If YPOW, like MPOW, is an Endeavor Voyager site, you’ve got some decisions ahead. Francisco Partners, naturally, would like you to migrate to Aleph, and I have no doubt that Ex Libris is, as I write this, busily working on a means to make that easy for Voyager libraries to do. But ILS migrations are painful, no matter how easy the backend process might be. There’s staff training, user training, managing new workflows, site integration; lots of things to deal with. Also, your functionality may not be a 1:1 relationship to what you currently have. How do you work around services you depended upon?

Since soon our contracts with Endeavor Information Systems will be next to worthless, I propose, Voyager customers, that we take ownership of our systems. For the price of a full Oracle (or SQL Server? — does Voyager support other RDBMSes?) license (many of us already have this), we can get write permissions to our DB and make our own interfaces. We wouldn’t need to worry about staff clients (for now), since we already have cataloging, circulation, acquisitions, etc. modules that work. When we’re ready for different functionality, however, we can create a new middleware (in fact, I’m planning to break ground on this in the next two weeks) to allow for web clients or, even better, piggyback on Evergreen’s staff clients and let somebody else do the hard work. If we had native clients in the new middleware, a library could use any database backend they wanted (just migrate the data from Oracle into something else). The key is write access to the database.
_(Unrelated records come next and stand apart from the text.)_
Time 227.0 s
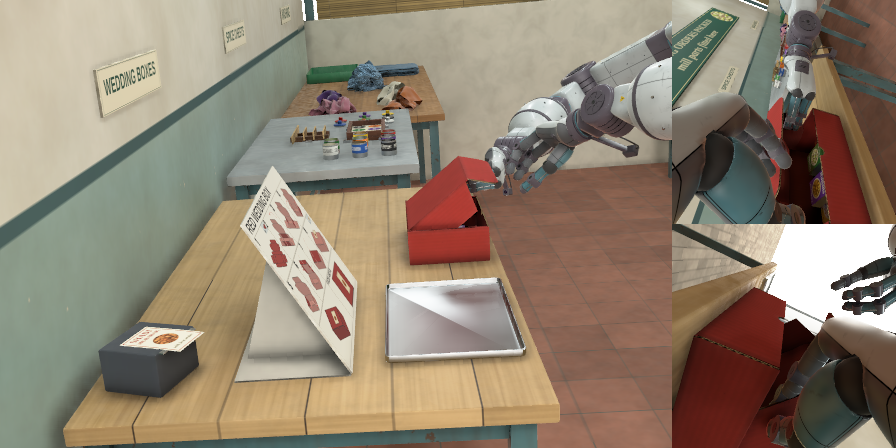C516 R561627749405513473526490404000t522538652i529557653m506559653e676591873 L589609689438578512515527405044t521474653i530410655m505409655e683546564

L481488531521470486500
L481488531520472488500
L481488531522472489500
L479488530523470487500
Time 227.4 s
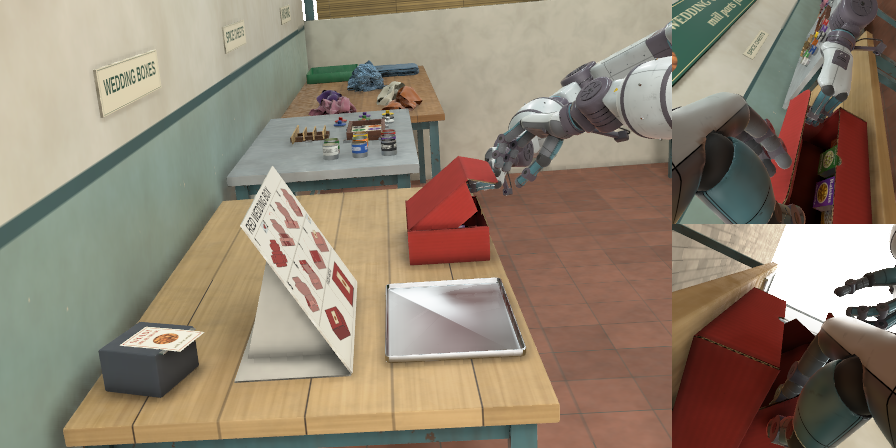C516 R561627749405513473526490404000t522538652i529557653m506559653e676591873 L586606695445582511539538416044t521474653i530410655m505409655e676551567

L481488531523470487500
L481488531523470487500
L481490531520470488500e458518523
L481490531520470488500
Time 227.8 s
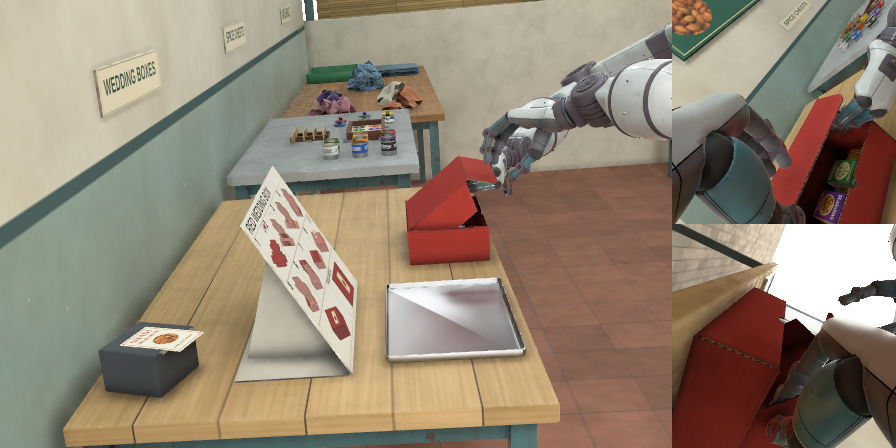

By taking ownership of our ILS, we can push developments we want, such as NCIP, a ‘Next Gen OPAC’, better link resolver integration, better metasearch integration, etc. without the pain of starting all over again (with potentially the same results, who is to say that whatever you choose as an ILS wouldn’t eventally get bought and killed off, as well?). Putting my money (or lack thereof) where my mouth is, I plan on migrating Fancy Pants to use such a backend (read only db access, for now, we still have a support contract, after all). I’m calling this project ‘Bon Voyage’. After reading Birkin’s post on CODE4LIB, I would like to make a similar service for Voyager that would basically take the place of the Z39.50 server and access to the database. Fancy Pants wouldn’t be integrated into Bon Voyage, it would just be another client (since it was always only meant as a stopgap, anyway).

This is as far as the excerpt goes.